The following two pictures show, that the problem is most probably at the shell-strand contact.
And we can also see two spikes for the r=R figure above.
Then I compared the results, where I've set the shell's electric conductivity to zero (but assigned different material than for the air) and got the same problem.
How to overcome this problem? Is this some kind of element numbering issue?
This is my AV solver code:
Code: Select all
Solver $solver_AV
Equation = "MgDyn"
Procedure = "MagnetoDynamics" "WhitneyAVHarmonicSolver"

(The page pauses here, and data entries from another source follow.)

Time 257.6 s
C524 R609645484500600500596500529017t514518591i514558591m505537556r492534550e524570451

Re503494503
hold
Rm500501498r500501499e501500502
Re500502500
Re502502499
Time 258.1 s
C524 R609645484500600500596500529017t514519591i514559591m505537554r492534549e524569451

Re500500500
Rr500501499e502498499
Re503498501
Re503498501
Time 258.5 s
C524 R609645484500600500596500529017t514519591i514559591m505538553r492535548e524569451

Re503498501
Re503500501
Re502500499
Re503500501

Variable = AV[AV re:1 AV im:1]
Angular Frequency = $ omega
$ jfix_tol = 5.0e-9
$ jfix_max_iter = 1000
$ lin_tol = 1.0e-6
$ lin_max_iter = 8000
$ nonlin_tol = 1.0e-6
$ nonlin_max_iter = 1
Exec Solver = Always
Linear System Timing = True
Linear System Timing Cumulative = True
Solver Timing = True
Solver Timing Cumulative = True
Fix Input Current Density = Logical True
Stabilize = True
Optimize Bandwidth = True
Steady State Convergence Tolerance = $ nonlin_tol
JFix: Linear System Convergence Tolerance = $ jfix_tol
JFix: Linear System Max Iterations = $ jfix_max_iter
JFix: Linear System Abort Not Converged = False
JFix: Linear System Residual Output = 10
JFix: Linear System Solver = Iterative
JFix: Linear System Iterative Method = BiCGStabl
JFix: BiCGstabl polynomial degree = 4
JFix: Linear System Preconditioning = Diagonal !ILU2 only for nonparallel run !!!

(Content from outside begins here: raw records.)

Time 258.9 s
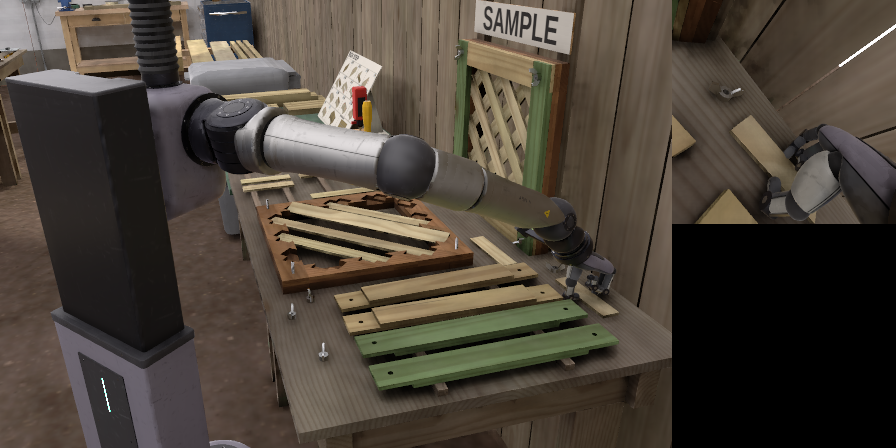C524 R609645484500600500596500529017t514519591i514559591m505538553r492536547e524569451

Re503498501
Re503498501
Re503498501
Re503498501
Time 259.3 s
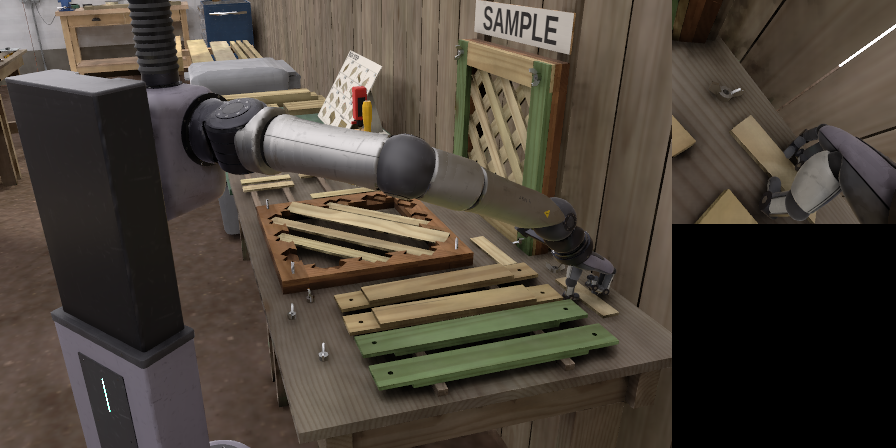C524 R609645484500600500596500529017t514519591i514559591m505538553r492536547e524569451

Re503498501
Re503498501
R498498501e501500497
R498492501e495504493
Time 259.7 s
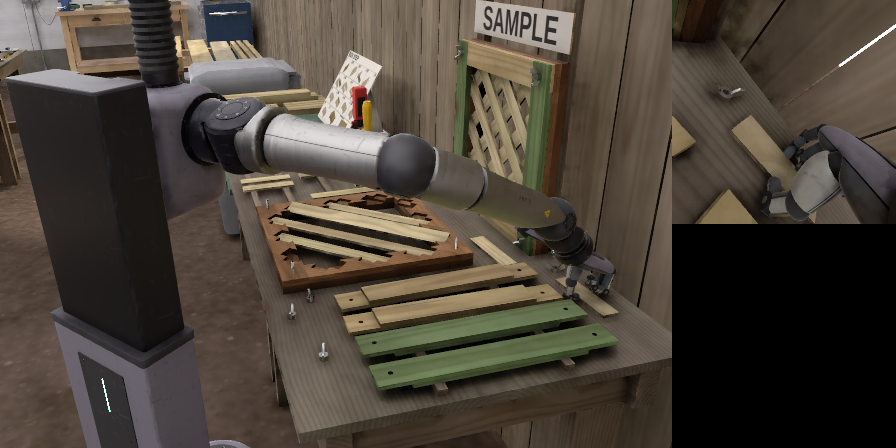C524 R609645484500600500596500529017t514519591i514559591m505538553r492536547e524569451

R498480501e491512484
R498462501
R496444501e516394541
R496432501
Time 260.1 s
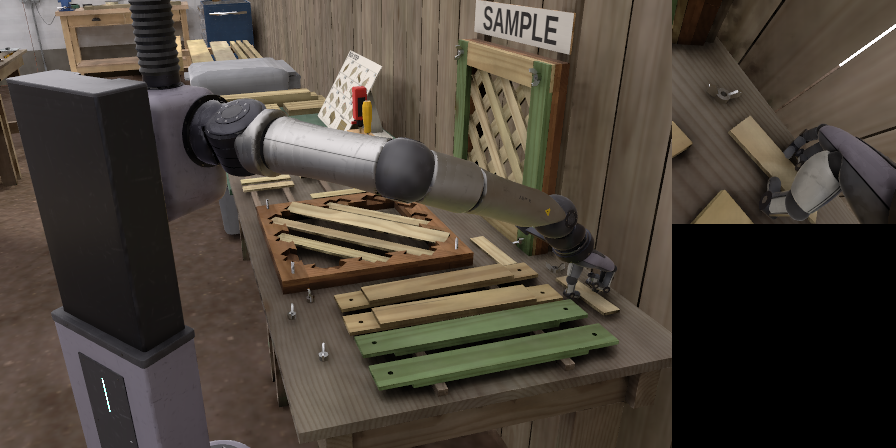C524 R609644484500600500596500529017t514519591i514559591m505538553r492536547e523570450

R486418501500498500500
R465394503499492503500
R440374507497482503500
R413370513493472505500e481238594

JFix: Linear System ILUT Tolerance = 1.0e-4
JFix: Linear System Precondition Recompute = 1
Linear System Symmetric = Logical True
Linear System Convergence Tolerance = $ lin_tol
Linear System Max Iterations = $ lin_max_iter
Linear System Abort Not Converged = False
Linear System Residual Output = 1
Linear System Solver = Iterative
Linear System Iterative Method = BiCGstabl
BiCGstabl polynomial degree = 4
Linear System Preconditioning = Diagonal ! Only None or Diagonal preconditioning
Linear System Precondition Recompute = 1
Nonlinear System Convergence Tolerance = $ nonlin_tol
Nonlinear System Max Iterations = $ nonlin_max_iter
Newton-Raphson Iteration = Logical True
End
Code: Select all
Solver $solver_MagField
Equation = "MgDynPost"
Procedure = "MagnetoDynamics" "MagnetoDynamicsCalcFields"

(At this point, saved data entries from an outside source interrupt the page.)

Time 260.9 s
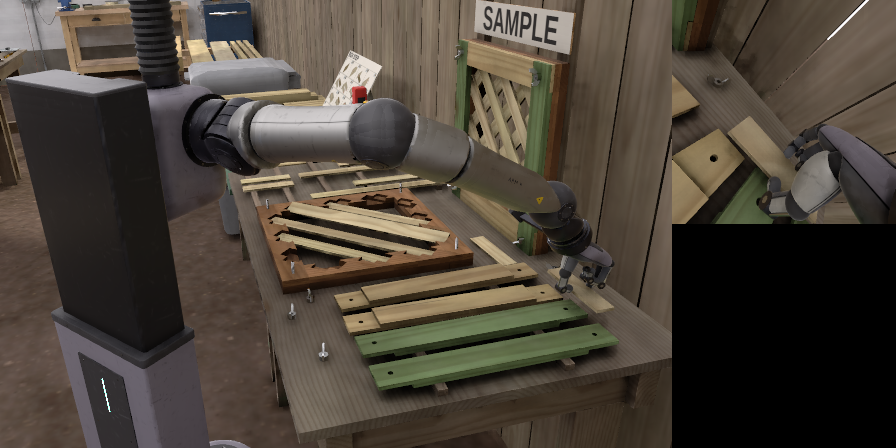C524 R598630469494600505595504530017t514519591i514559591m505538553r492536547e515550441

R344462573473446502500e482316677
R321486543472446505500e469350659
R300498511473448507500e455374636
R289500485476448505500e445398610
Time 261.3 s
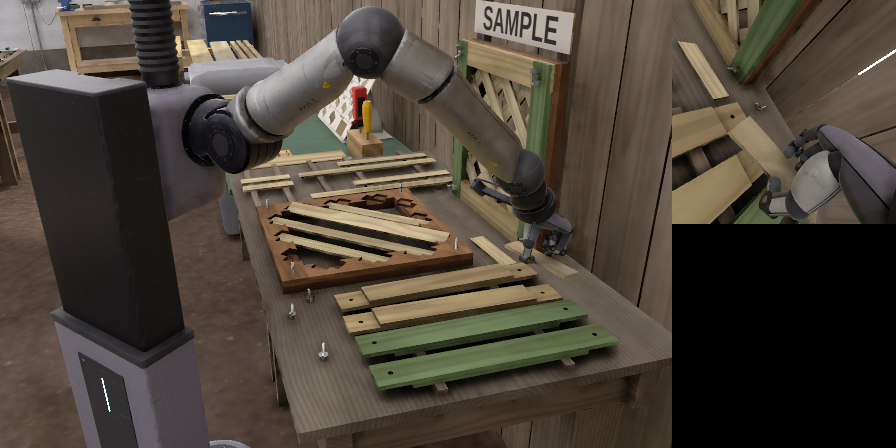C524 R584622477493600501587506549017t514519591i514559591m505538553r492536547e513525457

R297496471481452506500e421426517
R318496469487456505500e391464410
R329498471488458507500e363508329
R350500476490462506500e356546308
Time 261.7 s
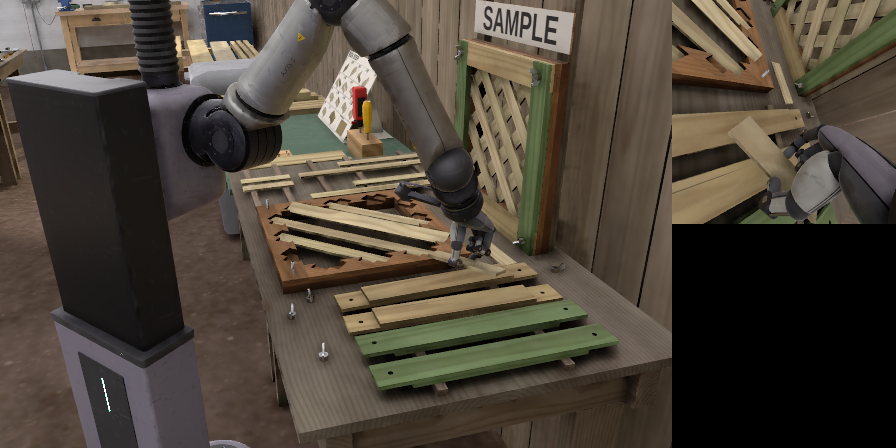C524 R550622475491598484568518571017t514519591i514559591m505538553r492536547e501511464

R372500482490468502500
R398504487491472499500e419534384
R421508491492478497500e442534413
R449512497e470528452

Potential Variable = String "AV"
Exec Solver = Always
Angular Frequency = $omega
Show Angular Frequency = Logical True
Linear System Timing = True
Linear System Timing Cumulative = True
Solver Timing = True
Solver Timing Cumulative = True
Calculate Magnetic Field Strength = Logical True
Calculate Electric Field = Logical True
Calculate Current Density = Logical True
Calculate JxB = Logical True
Stabilize = True
Optimize Bandwidth = True
Steady State Convergence Tolerance = 1.0e-7
Linear System Symmetric = Logical True
Linear System Convergence Tolerance = 1.0e-9
Linear System Max Iterations = 10
Linear System Abort Not Converged = False
Linear System Residual Output = 1
Linear System Solver = Iterative
Linear System Iterative Method = CG
BiCGstabl polynomial degree = 2
Linear System Preconditioning = Diagonal
Linear System Precondition Recompute = 1
Nonlinear System Convergence Tolerance = 1.0e-7
Nonlinear System Max Iterations = 10
Nonlinear System Relaxation Factor = 1
End
Re: Elmer Magnetics 3D comparison with 2D Axisymmetric Lumpy
It seems that the mesh includes hexahedral and prism elements so using "Use piola transform = logical true" inside Solver $solver_AV -- End block might help. This will enrich the edge element basis to a "more complete" one.